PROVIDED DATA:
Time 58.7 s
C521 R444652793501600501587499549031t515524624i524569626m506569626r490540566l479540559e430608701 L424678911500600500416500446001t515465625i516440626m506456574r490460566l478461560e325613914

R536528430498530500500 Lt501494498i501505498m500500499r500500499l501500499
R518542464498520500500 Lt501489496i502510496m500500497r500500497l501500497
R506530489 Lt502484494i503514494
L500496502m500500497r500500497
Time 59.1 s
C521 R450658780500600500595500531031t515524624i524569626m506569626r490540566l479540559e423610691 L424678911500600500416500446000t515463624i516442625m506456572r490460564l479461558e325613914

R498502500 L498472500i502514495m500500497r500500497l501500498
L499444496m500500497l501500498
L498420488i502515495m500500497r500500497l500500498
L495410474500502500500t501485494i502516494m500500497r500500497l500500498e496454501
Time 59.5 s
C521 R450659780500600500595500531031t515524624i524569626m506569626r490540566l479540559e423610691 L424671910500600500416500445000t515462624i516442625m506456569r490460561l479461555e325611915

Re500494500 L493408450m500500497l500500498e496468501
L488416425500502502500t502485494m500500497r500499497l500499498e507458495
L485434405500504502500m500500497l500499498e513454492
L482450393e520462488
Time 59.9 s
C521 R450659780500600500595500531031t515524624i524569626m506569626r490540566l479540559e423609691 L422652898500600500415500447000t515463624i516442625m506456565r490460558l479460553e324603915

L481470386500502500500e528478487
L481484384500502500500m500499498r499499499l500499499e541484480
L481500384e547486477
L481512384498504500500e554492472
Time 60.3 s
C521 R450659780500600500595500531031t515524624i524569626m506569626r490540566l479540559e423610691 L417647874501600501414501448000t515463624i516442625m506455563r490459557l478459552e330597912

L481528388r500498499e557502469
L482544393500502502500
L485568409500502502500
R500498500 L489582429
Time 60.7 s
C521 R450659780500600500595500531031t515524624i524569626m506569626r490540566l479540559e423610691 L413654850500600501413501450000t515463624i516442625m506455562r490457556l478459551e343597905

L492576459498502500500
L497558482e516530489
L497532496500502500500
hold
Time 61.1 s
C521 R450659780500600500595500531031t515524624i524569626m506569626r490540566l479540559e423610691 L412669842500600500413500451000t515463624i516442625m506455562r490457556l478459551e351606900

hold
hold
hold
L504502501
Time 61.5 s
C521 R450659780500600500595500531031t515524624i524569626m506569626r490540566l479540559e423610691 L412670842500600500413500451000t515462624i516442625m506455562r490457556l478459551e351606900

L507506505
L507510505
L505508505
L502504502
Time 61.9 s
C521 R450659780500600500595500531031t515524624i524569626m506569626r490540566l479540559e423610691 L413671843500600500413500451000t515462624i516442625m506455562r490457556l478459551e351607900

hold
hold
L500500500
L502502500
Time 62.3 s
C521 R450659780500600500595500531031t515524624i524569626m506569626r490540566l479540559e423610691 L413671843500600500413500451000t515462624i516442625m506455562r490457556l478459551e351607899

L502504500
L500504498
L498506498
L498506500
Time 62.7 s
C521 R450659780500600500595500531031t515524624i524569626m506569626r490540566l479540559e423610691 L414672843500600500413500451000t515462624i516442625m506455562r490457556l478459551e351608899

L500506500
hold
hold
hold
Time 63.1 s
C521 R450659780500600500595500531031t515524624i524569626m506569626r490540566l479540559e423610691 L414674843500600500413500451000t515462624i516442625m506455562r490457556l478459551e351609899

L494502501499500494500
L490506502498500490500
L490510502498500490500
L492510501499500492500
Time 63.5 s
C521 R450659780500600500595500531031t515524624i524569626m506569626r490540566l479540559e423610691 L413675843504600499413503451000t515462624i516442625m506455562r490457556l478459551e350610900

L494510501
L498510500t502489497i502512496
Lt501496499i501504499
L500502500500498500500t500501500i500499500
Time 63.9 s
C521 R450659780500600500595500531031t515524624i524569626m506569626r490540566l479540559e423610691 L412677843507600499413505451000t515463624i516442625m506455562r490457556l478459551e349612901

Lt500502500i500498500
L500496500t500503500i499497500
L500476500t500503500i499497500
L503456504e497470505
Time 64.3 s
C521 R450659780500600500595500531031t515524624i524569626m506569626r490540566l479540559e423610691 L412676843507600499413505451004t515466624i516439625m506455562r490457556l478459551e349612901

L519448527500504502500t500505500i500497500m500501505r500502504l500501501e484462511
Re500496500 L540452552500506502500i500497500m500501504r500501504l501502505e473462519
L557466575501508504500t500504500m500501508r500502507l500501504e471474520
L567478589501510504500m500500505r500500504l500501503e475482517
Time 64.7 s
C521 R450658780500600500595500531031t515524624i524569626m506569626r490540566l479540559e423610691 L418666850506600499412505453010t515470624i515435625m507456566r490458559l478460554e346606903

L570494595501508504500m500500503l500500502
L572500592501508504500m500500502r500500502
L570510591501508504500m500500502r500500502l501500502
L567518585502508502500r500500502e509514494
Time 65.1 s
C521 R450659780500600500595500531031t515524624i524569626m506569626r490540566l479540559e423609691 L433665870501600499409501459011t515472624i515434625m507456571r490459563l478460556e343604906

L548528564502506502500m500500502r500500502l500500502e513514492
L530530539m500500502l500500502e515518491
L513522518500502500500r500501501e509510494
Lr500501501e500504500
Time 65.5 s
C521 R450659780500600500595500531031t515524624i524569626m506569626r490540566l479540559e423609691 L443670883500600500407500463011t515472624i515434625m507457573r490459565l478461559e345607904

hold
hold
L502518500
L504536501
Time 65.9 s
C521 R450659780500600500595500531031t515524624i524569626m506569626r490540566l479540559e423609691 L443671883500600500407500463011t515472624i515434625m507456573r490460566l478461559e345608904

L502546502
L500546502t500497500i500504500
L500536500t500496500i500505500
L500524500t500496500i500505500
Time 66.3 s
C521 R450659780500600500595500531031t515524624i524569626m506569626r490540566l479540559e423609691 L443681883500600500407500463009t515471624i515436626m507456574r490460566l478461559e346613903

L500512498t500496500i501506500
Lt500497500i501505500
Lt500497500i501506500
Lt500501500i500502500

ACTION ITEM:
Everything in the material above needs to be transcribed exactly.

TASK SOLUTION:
Time 58.7 s
C521 R444652793501600501587499549031t515524624i524569626m506569626r490540566l479540559e430608701 L424678911500600500416500446001t515465625i516440626m506456574r490460566l478461560e325613914

R536528430498530500500 Lt501494498i501505498m500500499r500500499l501500499
R518542464498520500500 Lt501489496i502510496m500500497r500500497l501500497
R506530489 Lt502484494i503514494
L500496502m500500497r500500497
Time 59.1 s
C521 R450658780500600500595500531031t515524624i524569626m506569626r490540566l479540559e423610691 L424678911500600500416500446000t515463624i516442625m506456572r490460564l479461558e325613914

R498502500 L498472500i502514495m500500497r500500497l501500498
L499444496m500500497l501500498
L498420488i502515495m500500497r500500497l500500498
L495410474500502500500t501485494i502516494m500500497r500500497l500500498e496454501
Time 59.5 s
C521 R450659780500600500595500531031t515524624i524569626m506569626r490540566l479540559e423610691 L424671910500600500416500445000t515462624i516442625m506456569r490460561l479461555e325611915

Re500494500 L493408450m500500497l500500498e496468501
L488416425500502502500t502485494m500500497r500499497l500499498e507458495
L485434405500504502500m500500497l500499498e513454492
L482450393e520462488
Time 59.9 s
C521 R450659780500600500595500531031t515524624i524569626m506569626r490540566l479540559e423609691 L422652898500600500415500447000t515463624i516442625m506456565r490460558l479460553e324603915

L481470386500502500500e528478487
L481484384500502500500m500499498r499499499l500499499e541484480
L481500384e547486477
L481512384498504500500e554492472
Time 60.3 s
C521 R450659780500600500595500531031t515524624i524569626m506569626r490540566l479540559e423610691 L417647874501600501414501448000t515463624i516442625m506455563r490459557l478459552e330597912

L481528388r500498499e557502469
L482544393500502502500
L485568409500502502500
R500498500 L489582429
Time 60.7 s
C521 R450659780500600500595500531031t515524624i524569626m506569626r490540566l479540559e423610691 L413654850500600501413501450000t515463624i516442625m506455562r490457556l478459551e343597905

L492576459498502500500
L497558482e516530489
L497532496500502500500
hold
Time 61.1 s
C521 R450659780500600500595500531031t515524624i524569626m506569626r490540566l479540559e423610691 L412669842500600500413500451000t515463624i516442625m506455562r490457556l478459551e351606900

hold
hold
hold
L504502501
Time 61.5 s
C521 R450659780500600500595500531031t515524624i524569626m506569626r490540566l479540559e423610691 L412670842500600500413500451000t515462624i516442625m506455562r490457556l478459551e351606900

L507506505
L507510505
L505508505
L502504502
Time 61.9 s
C521 R450659780500600500595500531031t515524624i524569626m506569626r490540566l479540559e423610691 L413671843500600500413500451000t515462624i516442625m506455562r490457556l478459551e351607900

hold
hold
L500500500
L502502500
Time 62.3 s
C521 R450659780500600500595500531031t515524624i524569626m506569626r490540566l479540559e423610691 L413671843500600500413500451000t515462624i516442625m506455562r490457556l478459551e351607899

L502504500
L500504498
L498506498
L498506500
Time 62.7 s
C521 R450659780500600500595500531031t515524624i524569626m506569626r490540566l479540559e423610691 L414672843500600500413500451000t515462624i516442625m506455562r490457556l478459551e351608899

L500506500
hold
hold
hold
Time 63.1 s
C521 R450659780500600500595500531031t515524624i524569626m506569626r490540566l479540559e423610691 L414674843500600500413500451000t515462624i516442625m506455562r490457556l478459551e351609899

L494502501499500494500
L490506502498500490500
L490510502498500490500
L492510501499500492500
Time 63.5 s
C521 R450659780500600500595500531031t515524624i524569626m506569626r490540566l479540559e423610691 L413675843504600499413503451000t515462624i516442625m506455562r490457556l478459551e350610900

L494510501
L498510500t502489497i502512496
Lt501496499i501504499
L500502500500498500500t500501500i500499500
Time 63.9 s
C521 R450659780500600500595500531031t515524624i524569626m506569626r490540566l479540559e423610691 L412677843507600499413505451000t515463624i516442625m506455562r490457556l478459551e349612901

Lt500502500i500498500
L500496500t500503500i499497500
L500476500t500503500i499497500
L503456504e497470505
Time 64.3 s
C521 R450659780500600500595500531031t515524624i524569626m506569626r490540566l479540559e423610691 L412676843507600499413505451004t515466624i516439625m506455562r490457556l478459551e349612901

L519448527500504502500t500505500i500497500m500501505r500502504l500501501e484462511
Re500496500 L540452552500506502500i500497500m500501504r500501504l501502505e473462519
L557466575501508504500t500504500m500501508r500502507l500501504e471474520
L567478589501510504500m500500505r500500504l500501503e475482517
Time 64.7 s
C521 R450658780500600500595500531031t515524624i524569626m506569626r490540566l479540559e423610691 L418666850506600499412505453010t515470624i515435625m507456566r490458559l478460554e346606903

L570494595501508504500m500500503l500500502
L572500592501508504500m500500502r500500502
L570510591501508504500m500500502r500500502l501500502
L567518585502508502500r500500502e509514494
Time 65.1 s
C521 R450659780500600500595500531031t515524624i524569626m506569626r490540566l479540559e423609691 L433665870501600499409501459011t515472624i515434625m507456571r490459563l478460556e343604906

L548528564502506502500m500500502r500500502l500500502e513514492
L530530539m500500502l500500502e515518491
L513522518500502500500r500501501e509510494
Lr500501501e500504500
Time 65.5 s
C521 R450659780500600500595500531031t515524624i524569626m506569626r490540566l479540559e423609691 L443670883500600500407500463011t515472624i515434625m507457573r490459565l478461559e345607904

hold
hold
L502518500
L504536501
Time 65.9 s
C521 R450659780500600500595500531031t515524624i524569626m506569626r490540566l479540559e423609691 L443671883500600500407500463011t515472624i515434625m507456573r490460566l478461559e345608904

L502546502
L500546502t500497500i500504500
L500536500t500496500i500505500
L500524500t500496500i500505500
Time 66.3 s
C521 R450659780500600500595500531031t515524624i524569626m506569626r490540566l479540559e423609691 L443681883500600500407500463009t515471624i515436626m507456574r490460566l478461559e346613903

L500512498t500496500i501506500
Lt500497500i501505500
Lt500497500i501506500
Lt500501500i500502500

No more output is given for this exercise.